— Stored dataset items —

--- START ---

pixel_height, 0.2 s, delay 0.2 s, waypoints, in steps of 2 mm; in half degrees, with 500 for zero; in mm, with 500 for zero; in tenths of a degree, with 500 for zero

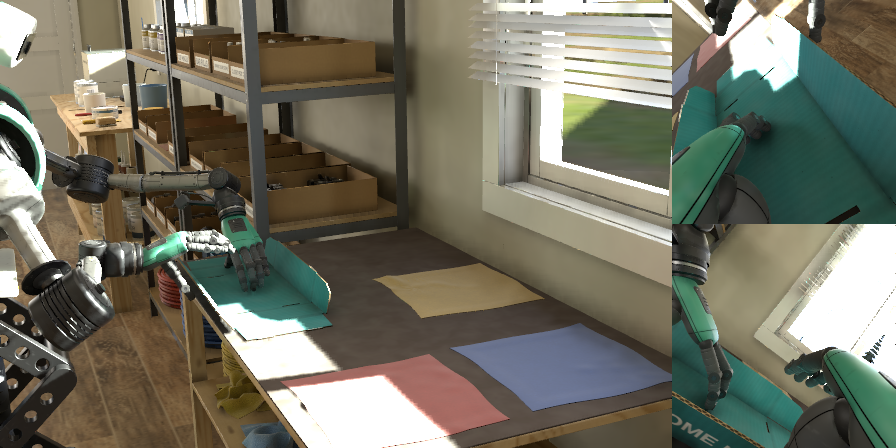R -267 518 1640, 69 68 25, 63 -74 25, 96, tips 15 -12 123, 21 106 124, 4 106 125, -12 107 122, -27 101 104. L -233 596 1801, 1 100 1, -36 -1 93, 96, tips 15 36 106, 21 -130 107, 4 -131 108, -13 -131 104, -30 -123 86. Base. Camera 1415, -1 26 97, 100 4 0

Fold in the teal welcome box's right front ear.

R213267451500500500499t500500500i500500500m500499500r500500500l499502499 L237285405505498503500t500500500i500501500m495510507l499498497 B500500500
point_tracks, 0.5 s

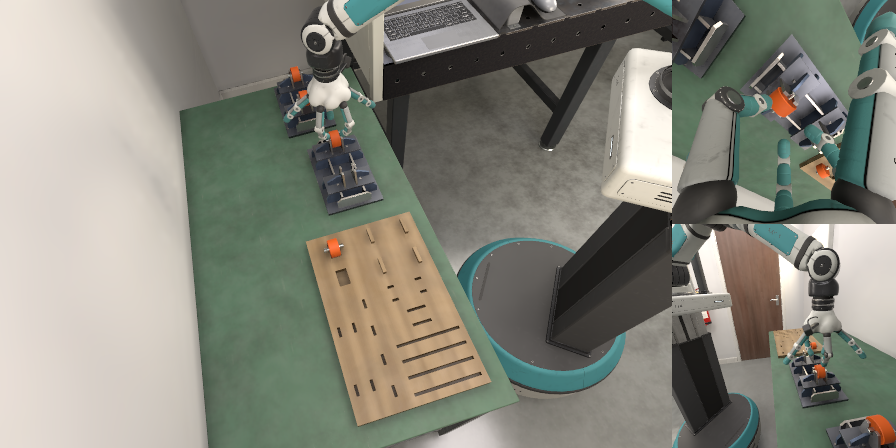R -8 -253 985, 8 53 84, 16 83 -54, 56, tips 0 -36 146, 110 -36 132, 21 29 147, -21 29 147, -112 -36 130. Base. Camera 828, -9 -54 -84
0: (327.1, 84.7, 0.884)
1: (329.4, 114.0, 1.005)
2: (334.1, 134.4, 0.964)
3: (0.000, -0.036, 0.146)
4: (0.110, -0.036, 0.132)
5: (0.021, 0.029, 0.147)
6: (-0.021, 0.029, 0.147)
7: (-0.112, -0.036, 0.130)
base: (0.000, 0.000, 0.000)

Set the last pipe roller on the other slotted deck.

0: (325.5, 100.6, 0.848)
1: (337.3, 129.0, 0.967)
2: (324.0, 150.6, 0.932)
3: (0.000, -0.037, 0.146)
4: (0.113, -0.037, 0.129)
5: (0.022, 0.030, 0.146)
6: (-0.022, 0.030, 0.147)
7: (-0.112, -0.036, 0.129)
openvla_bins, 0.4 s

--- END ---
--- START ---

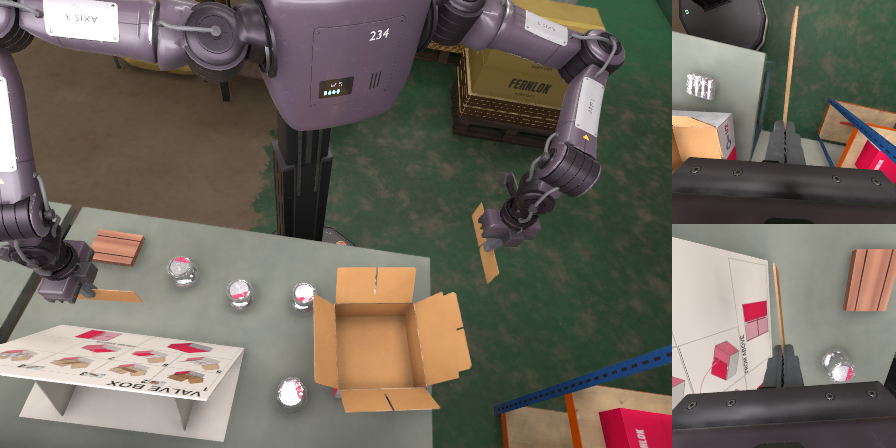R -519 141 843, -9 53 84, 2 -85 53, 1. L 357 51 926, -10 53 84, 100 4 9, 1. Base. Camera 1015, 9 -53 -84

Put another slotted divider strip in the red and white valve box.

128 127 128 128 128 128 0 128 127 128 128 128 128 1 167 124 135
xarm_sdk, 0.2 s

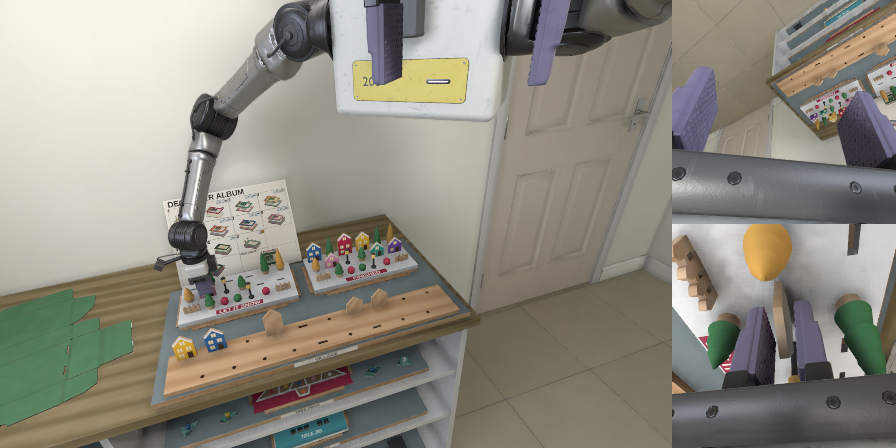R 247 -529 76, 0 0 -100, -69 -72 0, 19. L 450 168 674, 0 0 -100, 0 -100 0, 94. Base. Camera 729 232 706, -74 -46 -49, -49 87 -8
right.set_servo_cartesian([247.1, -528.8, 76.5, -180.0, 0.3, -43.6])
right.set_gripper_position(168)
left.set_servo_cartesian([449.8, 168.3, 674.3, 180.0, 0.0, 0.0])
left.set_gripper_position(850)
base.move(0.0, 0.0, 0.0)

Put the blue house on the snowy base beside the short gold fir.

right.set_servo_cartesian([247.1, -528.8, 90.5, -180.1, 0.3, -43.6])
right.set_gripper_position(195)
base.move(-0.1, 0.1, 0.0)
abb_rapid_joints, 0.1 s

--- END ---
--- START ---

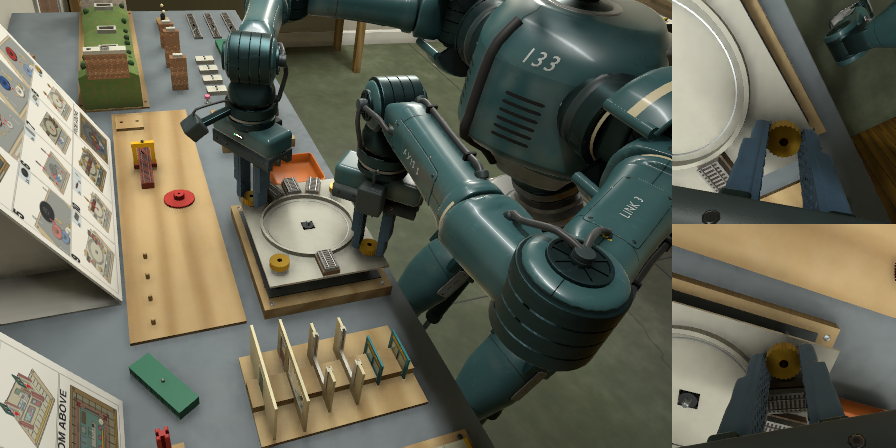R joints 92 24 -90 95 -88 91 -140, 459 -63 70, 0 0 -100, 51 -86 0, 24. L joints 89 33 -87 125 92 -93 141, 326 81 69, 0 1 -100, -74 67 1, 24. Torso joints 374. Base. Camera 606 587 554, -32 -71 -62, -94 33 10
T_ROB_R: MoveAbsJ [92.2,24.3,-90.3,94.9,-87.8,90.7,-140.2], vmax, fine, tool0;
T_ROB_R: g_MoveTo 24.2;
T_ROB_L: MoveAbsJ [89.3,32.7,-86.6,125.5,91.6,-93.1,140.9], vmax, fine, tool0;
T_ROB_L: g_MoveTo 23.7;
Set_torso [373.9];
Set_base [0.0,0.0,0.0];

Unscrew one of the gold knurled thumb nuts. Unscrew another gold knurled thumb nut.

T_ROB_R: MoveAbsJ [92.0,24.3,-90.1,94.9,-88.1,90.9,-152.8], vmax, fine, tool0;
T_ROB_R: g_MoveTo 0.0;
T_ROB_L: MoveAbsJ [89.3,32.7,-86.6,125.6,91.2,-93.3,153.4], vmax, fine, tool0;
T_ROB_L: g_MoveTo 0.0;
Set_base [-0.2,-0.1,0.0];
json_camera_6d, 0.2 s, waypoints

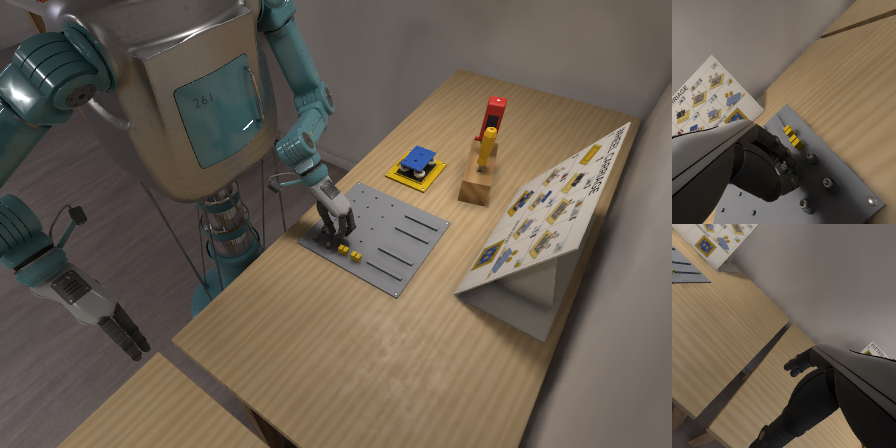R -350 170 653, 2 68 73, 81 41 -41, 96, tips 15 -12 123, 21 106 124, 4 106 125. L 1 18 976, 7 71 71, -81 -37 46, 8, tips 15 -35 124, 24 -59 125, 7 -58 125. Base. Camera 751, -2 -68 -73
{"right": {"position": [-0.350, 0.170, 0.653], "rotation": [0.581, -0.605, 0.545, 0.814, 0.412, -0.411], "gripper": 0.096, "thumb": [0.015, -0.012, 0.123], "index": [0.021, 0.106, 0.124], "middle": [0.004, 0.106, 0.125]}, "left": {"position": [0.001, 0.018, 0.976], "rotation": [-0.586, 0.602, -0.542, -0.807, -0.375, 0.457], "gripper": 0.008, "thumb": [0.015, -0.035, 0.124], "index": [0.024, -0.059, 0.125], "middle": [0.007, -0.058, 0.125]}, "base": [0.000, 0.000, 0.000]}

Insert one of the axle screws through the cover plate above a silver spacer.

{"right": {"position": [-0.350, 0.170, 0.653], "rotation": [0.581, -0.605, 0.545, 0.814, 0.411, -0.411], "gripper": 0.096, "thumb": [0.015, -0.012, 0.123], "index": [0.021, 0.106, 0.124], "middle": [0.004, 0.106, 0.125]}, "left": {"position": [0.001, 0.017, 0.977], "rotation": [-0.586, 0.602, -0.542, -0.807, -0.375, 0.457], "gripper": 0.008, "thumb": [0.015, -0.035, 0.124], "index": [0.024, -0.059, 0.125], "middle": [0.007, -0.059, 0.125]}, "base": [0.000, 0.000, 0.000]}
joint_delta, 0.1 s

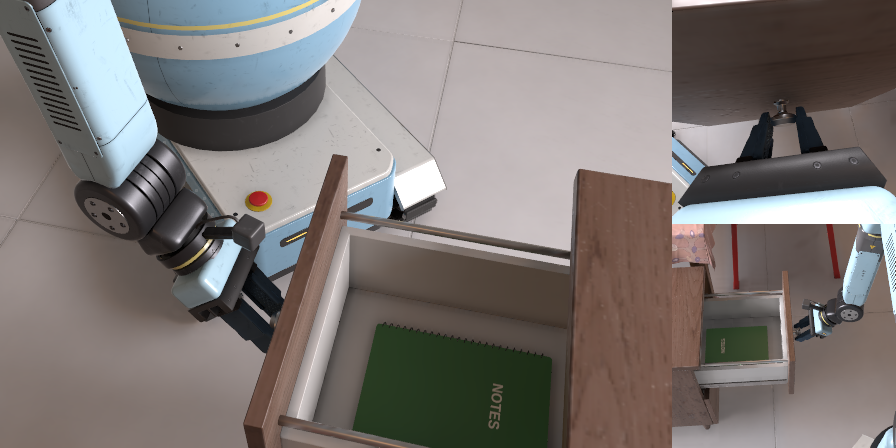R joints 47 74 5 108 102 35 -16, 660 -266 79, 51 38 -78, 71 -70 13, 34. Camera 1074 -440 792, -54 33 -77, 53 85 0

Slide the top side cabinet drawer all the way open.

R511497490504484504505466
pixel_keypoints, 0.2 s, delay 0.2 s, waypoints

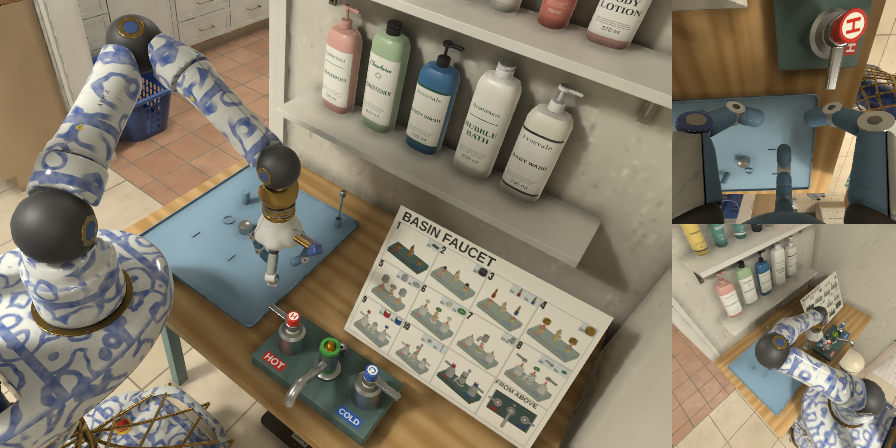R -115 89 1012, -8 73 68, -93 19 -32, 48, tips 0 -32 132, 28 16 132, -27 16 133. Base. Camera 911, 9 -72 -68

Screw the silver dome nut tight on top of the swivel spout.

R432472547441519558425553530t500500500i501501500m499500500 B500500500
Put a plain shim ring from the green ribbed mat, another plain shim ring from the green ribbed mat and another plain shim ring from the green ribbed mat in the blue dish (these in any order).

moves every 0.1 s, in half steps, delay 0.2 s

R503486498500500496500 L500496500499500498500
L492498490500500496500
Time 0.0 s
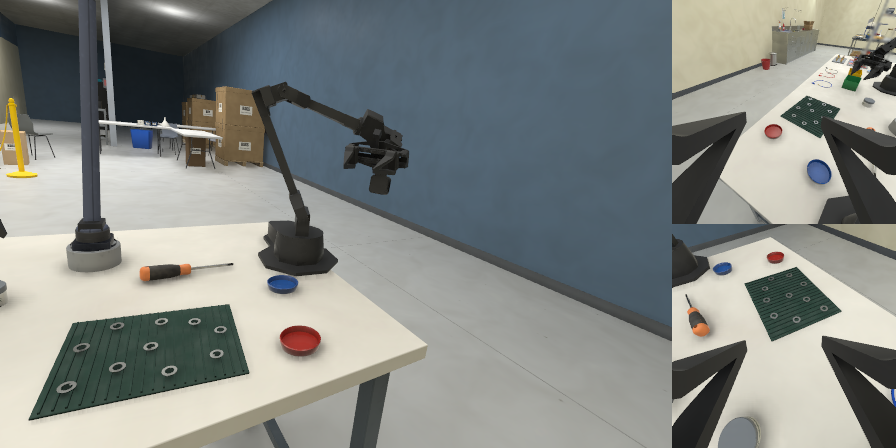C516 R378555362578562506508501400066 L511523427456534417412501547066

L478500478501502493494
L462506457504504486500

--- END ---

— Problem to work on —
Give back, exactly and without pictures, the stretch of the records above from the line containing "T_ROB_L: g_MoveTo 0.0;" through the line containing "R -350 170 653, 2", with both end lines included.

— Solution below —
T_ROB_L: g_MoveTo 0.0;
Set_base [-0.2,-0.1,0.0];
json_camera_6d, 0.2 s, waypoints

R -350 170 653, 2 68 73, 81 41 -41, 96, tips 15 -12 123, 21 106 124, 4 106 125. L 1 18 976, 7 71 71, -81 -37 46, 8, tips 15 -35 124, 24 -59 125, 7 -58 125. Base. Camera 751, -2 -68 -73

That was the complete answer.